BERT Next Sentence Prediction: How to do predictions?

Let’s say I have a pretrained BERT model (pretrained using NSP and MLM tasks as usual) on a large custom dataset.

The way I understand NSP to work is you take the embedding corresponding to the [CLS] token from the final layer and pass it onto a Linear layer that reduces it to 2 dimensions. Then, you apply a softmax on top of it to get predictions on whether the pair of sentences are consecutive or not.

Now, the published pretrained model I have does not include this “NSP head”, so I have to train one myself. How do I do this? Since the only parameters I presume I’ll need to tweak are the ones of the linear layer, will a small dataset be enough for this?

Why is the convention to throw away this NSP head?

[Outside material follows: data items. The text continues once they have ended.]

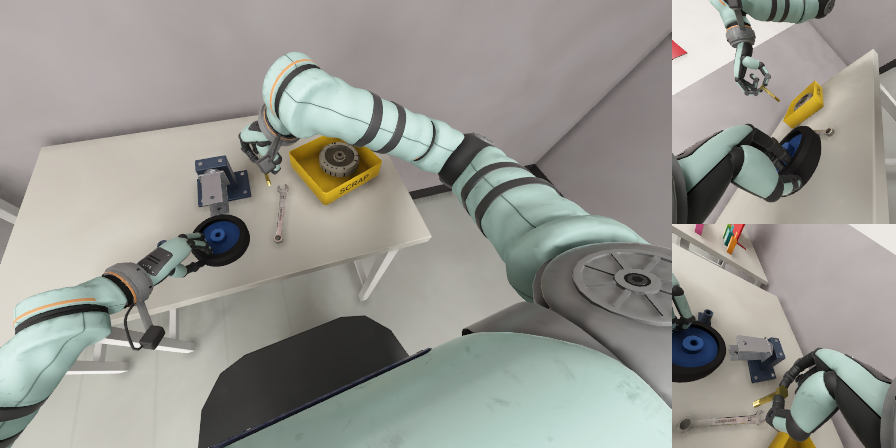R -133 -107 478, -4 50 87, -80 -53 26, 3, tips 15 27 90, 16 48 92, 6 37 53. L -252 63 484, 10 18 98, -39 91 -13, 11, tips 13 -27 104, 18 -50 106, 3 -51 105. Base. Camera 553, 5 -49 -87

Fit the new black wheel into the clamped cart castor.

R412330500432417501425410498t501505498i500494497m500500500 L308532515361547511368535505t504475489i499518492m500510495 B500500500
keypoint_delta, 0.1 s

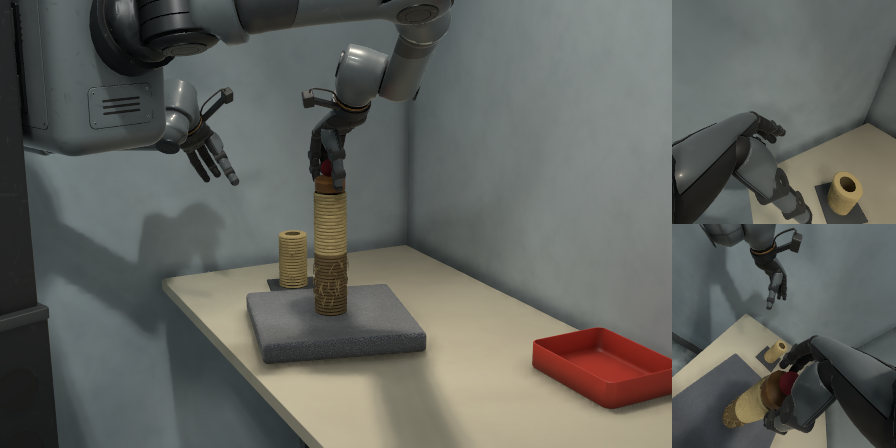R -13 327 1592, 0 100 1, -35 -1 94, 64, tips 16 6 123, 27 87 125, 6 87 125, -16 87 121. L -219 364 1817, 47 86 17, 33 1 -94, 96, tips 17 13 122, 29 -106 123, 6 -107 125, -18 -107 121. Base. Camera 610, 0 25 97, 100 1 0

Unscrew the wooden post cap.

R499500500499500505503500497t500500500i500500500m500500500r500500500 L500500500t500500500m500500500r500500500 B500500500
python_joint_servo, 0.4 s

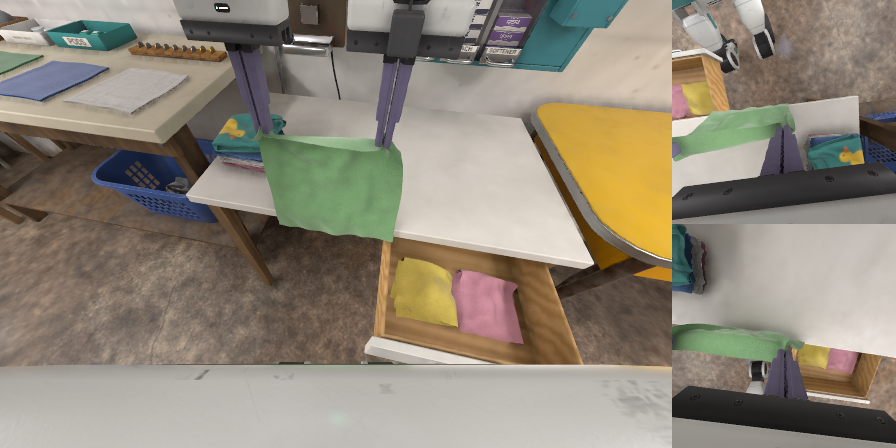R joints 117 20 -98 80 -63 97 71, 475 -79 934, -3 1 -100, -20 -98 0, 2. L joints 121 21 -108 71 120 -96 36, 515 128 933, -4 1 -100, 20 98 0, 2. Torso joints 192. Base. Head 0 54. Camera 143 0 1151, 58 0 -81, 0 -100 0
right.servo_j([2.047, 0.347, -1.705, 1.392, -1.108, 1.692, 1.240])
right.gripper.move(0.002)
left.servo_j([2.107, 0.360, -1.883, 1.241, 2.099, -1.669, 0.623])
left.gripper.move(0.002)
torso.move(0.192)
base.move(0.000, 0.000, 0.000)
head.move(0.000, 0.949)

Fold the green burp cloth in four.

Isn’t it a useful thing to publish for others to use?

Have you found a solution for this?

hi @nicir .

Next Sentence Prediction (NSP) just train each sentence’s relation.

What is your train task?
Using pre-trained model to fine-tuning at some next sentence prediction task? or model doesn’t trained NSP loss, only trained with MLM loss?
Either both way, this class with hf document will be helpful to you : BertForNectSentencePrediction

in that code, there are BertOnlyNSP in class.

Hope this helps.


Hi @cog,

I’ve got a custom dataset of sentences and their following sentences with labels of 0 and 1, looking like this:

features: [‘input_ids’, ‘token_type_ids’, ‘labels’],
num_rows: 61

where ‘input_ids’ are the two sentences seperated by a [SEP] token like this:

[102, 196, 10094, 30925, 232, 23180, 1555, 853, 16778, 2517, 7526, 223, 24805, 17632, 2380, 125, 5367, 17157, 30881, 223, 5438, 1556, 304, 125, 249, 10063, 2292, 6200, 2379, 11550, 216, 199, 196, 10094, 30925, 232, 24557, 14324, 103, 478, 7895, 195, 510, 18411, 406, 5367, 17157, 106, 212, 21300, 2272, 394, 30489, 105, 24889, 215, 513, 128, 387, 190, 3218, 10260, 9470, 16707, 4635, 566, 103]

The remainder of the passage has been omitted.